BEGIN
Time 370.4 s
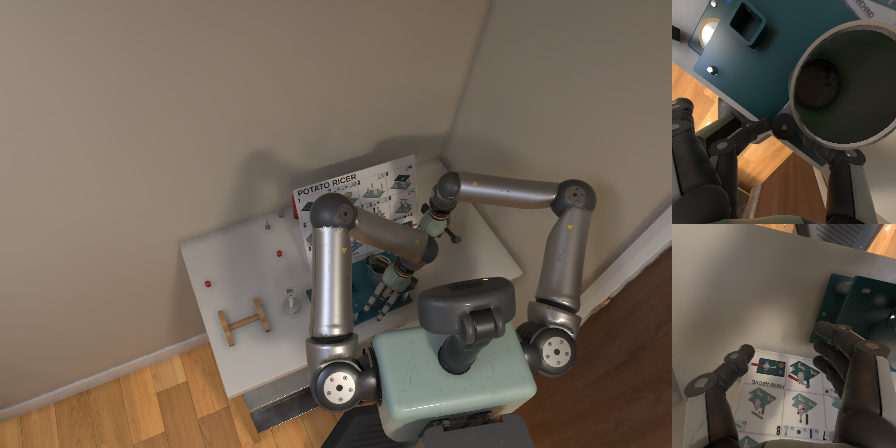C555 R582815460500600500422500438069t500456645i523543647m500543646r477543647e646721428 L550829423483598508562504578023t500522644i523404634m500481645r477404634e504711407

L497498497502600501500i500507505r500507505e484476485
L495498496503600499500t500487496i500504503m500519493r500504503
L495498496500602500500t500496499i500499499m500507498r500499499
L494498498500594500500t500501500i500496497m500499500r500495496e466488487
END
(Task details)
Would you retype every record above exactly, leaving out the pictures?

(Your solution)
Time 370.4 s
C555 R582815460500600500422500438069t500456645i523543647m500543646r477543647e646721428 L550829423483598508562504578023t500522644i523404634m500481645r477404634e504711407

L497498497502600501500i500507505r500507505e484476485
L495498496503600499500t500487496i500504503m500519493r500504503
L495498496500602500500t500496499i500499499m500507498r500499499
L494498498500594500500t500501500i500496497m500499500r500495496e466488487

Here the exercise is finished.